Ma Gang yang agak sempoyongan turun dari anak tangga dan langsung menarik kerah Tang Bao, sementara Tang Bao tampak santai, menoleh dan menatap Ma Gang.
“Aku tahu kau punya uang dan kenalan, tapi ini Kota Fengming, wilayah kekuasaan Komando Wilayah Perang Timur Laut. Kalau kau jalan-jalan di kota ini, hati-hati saja... paham?”
“Baik, aku mengerti, Ma!” Tang Bao terkekeh.
“Sialan!” Ma Gang mendorong Tang Bao, lalu berbalik memeluk Mao Wanli dan berkata pelan, “Ayo pulang, toh tidak terjadi apa-apa!”
Mao Wanli menatap Tang Bao dengan wajah muram, kemudian mengangguk dan menarik Xiao Ru masuk ke dalam KTV.
Di parkiran KTV, Tang Bao bersama beberapa anak buah dan wanita berpisah naik dua mobil.
“Kak, bocah-bocah itu masih belum tahu siapa kau sebenarnya, ya?”
“Haha...” Tang Bao menyeringai, memperlihatkan gigi emasnya, lalu dari pegangan pintu mobil ia mengeluarkan kantong plastik kotor yang berisi puluhan butir pil biru.
Dengan cekatan, Tang Bao mengambil satu pil, meremukkannya di tangan, lalu menerima sebatang rokok yang sudah hampir habis dari tangan anak buahnya, memasukkan bubuk pil ke dalam rokok, dan mulai menghisap.
“Kak, akhir-akhir ini kau memang rekrut dua orang yang suka kerja kotor, ya?”
Tang Bao sambil memicingkan mata dan menghisap rokok, mengelus kepala plontosnya.

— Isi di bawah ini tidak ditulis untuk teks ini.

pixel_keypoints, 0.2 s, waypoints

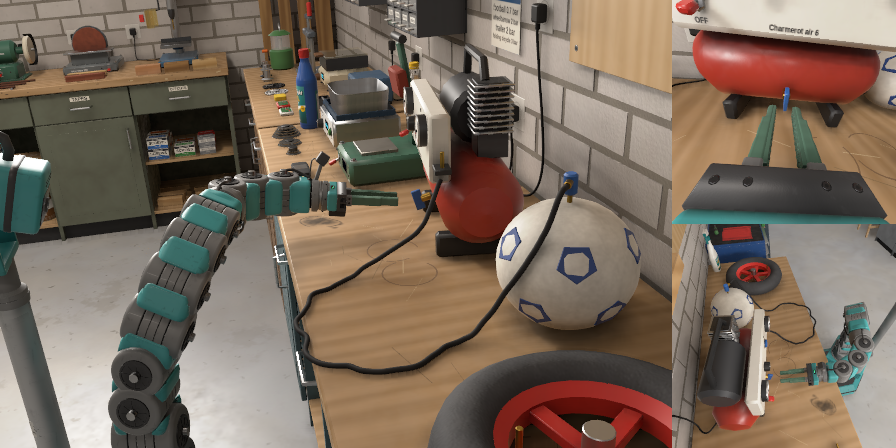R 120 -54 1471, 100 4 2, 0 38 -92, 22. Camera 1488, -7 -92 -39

“Ada. Kudengar mereka mantan gerilyawan, pernah bentrok dengan orang Aliansi Merdeka beberapa kali!”
“Sekarang di mana mereka?”
“Sepertinya kakak bilang mereka menginap di hotel, beberapa hari lagi mau dibawa ke tempat Kak Zhen...”
“Tahu hotelnya?”
“Tahu!”
“Ke sana!”
Dua mobil itu pun segera melaju pergi.
Saat mobil meninggalkan parkiran KTV, tatapan Tang Bao yang penuh kebencian mengarah ke dalam lobi KTV, di antara gerombolan berseragam militer, sosok Ma Gang yang kekar sangat mencolok.
Setengah jam kemudian, di sebuah hotel kecil di Kota Fengming, puluhan puntung rokok dan botol minuman berserakan di lantai.
Tang Bao duduk di kursi, menatap dua pria pendiam yang juga menatapnya dengan curiga.
Tang Bao yang agak gelisah menarik-narik lehernya, lalu melemparkan tas tangannya ke atas meja.
“Kalian berdua asalnya dari mana?”
Salah seorang pria berjanggut lebat menghisap rokok dua kali lalu berkata dengan suara serak, “Dari barat.”
“Dari logat dan wajah memang kelihatan... Kenapa mau bergabung dengan kakakku?”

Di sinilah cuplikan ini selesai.